Guillermo del Toro, il notevole regista messicano, ha avuto un incontro che ha segnato la sua vita all’età di sei anni: la visione di Boris Karloff nei panni della celebre creatura di Frankenstein nel film del 1931 diretto da James Whale. Questo evento ha acceso in lui una profonda passione, trasformandosi ben presto in un’ossessione: realizzare una versione personale del classico gotico di Mary Shelley. Cinquantacinque anni dopo quel fatidico incontro, del Toro ha finalmente dato vita alla sua “creatura”, offrendo al pubblico un’opera cinematografica di due ore e trenta minuti, visibile su Netflix, con un cast d’eccezione composto da Oscar Isaac, Jacob Elordi e Mia Goth.
Un racconto di paternità e creazione
Nel suo film, Guillermo del Toro prende ispirazione dalle pagine originali del romanzo di Mary Shelley, ricreando un legame intricato tra lo scienziato Victor Frankenstein e la sua creazione, trasformando il tutto in una metafora complessa che esplora il rapporto tra padre e figlio. Del Toro ha dichiarato che il tema della paternità è centrale nella sua narrazione, riflettendo sulle esperienze personali e sulla sua relazione con i propri figli. Ha descritto il padre come un’ombra, nonostante le buone intenzioni, suggerendo che se non si supera questa figura, si cresce con una “bussola rotta”.
Il regista ha sottolineato l’importanza del tema della paternità nascentes senza la presenza femminile, evidenziando come Shelley, nella sua opera, affronti questo argomento in molte delle sue storie. Questo concetto di dare vita e creare da soli è presente in “Frankenstein”, dove l’uomo si assume la responsabilità della vita e della morte. Del Toro ha voluto rappresentare questa dualità, interrogandosi su cosa significhi realmente essere genitori e sul peso delle aspettative che questa figura grava sulle nuove generazioni.
La creatura e la sua umanità
Jacob Elordi interpreta la creatura, dando vita a un personaggio ricco di emozioni contrastanti. L’attore ha preso spunto dall’osservazione della propria golden retriever, Layla, per costruire un’entità che amalgama rabbia e tenerezza. Elordi ha riflettuto su quanto queste emozioni siano vicine tra loro, soprattutto in un essere vivente che prova tutto per la prima volta, dall’aria che riempie i polmoni al contatto umano.
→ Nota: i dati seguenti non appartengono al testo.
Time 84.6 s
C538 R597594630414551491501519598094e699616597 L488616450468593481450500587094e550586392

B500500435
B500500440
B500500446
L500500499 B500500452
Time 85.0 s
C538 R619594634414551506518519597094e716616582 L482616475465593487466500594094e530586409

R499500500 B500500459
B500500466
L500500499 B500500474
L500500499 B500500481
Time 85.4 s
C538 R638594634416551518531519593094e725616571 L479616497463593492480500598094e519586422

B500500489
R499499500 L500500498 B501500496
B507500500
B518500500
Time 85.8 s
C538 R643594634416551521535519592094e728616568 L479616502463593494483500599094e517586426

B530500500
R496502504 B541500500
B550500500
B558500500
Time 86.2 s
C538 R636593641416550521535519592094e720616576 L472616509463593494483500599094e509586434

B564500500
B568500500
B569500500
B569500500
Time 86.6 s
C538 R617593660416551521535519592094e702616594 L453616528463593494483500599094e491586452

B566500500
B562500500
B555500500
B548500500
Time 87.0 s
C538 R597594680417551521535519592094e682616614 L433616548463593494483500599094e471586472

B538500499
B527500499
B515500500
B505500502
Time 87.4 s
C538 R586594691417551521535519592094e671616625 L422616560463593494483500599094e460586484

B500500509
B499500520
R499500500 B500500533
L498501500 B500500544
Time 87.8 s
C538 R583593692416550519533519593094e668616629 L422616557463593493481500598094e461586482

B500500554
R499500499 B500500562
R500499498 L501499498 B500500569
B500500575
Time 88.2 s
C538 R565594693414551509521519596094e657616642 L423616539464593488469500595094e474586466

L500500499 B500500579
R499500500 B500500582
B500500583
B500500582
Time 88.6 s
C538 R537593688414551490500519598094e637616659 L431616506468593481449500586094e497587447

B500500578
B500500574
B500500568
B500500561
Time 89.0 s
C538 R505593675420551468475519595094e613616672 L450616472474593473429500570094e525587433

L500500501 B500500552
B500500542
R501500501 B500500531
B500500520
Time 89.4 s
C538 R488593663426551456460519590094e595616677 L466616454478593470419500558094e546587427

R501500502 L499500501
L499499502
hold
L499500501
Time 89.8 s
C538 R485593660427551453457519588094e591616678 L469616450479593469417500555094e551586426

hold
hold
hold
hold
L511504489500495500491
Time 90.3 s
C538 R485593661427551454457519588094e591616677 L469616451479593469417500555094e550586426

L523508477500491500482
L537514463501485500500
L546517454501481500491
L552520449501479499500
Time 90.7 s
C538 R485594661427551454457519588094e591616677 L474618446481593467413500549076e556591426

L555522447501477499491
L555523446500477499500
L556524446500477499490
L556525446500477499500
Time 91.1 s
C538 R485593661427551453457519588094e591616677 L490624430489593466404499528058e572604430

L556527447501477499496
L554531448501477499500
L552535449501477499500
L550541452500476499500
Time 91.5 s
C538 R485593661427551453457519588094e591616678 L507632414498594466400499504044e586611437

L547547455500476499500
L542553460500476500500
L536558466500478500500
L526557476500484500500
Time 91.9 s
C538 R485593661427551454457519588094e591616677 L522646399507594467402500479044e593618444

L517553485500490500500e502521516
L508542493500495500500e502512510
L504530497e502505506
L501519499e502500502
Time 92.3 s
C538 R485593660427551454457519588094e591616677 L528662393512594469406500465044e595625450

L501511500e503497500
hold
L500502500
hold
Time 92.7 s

La rappresentazione di questa creatura diventa quindi un viaggio di scoperta, una ricerca di identità e appartenenza in un mondo che la rifiuta.
Elordi ha anche condiviso i suoi sentimenti riguardo al significato che il film potrebbe avere per il pubblico. Ha espresso una certa ambivalenza nell’affermare che ciò che ha creato possa avere un impatto tangibile sugli spettatori, ma ha anche espresso la speranza che la sua interpretazione possa suscitare empatia. Come avvenne per lui con il film “E.T.” da bambino, desidera che gli spettatori possano identificarsi con la creatura e riconoscere la propria innocenza. Il desiderio di Elordi è che, nonostante le difficoltà e le ingiustizie che caratterizzano il mondo attuale, ci sia sempre un motivo per continuare a cercare la luce in fondo al tunnel.
Un’opera personale e universale
Il film di Guillermo del Toro rappresenta un’unione tra una narrazione personale e temi universali. La sua abilità nel mescolare il fantastico con elementi emotivi lo rende un’opera accessibile a un pubblico vasto, capace di toccare corde profonde. La reinterpretazione della storia di Frankenstein non è solo una questione di horror, ma di connessione umana e comprensione dei legami che si formano tra genitori e figli.
L’approccio di del Toro alla materia riesce a trasformare una narrazione tradizionale in un’esplorazione più profonda delle emozioni umane. Attraverso il conflitto tra la creazione e il creatore, il regista invita gli spettatori a riflettere sulle proprie relazioni e sulle sfide che comportano. L’abilità di del Toro nel trattare questi temi complessi, unita a una qualità visiva e narrativa straordinaria, offre uno spunto di riflessione su ciò che significa veramente essere umani e sul nostro posto nel mondo.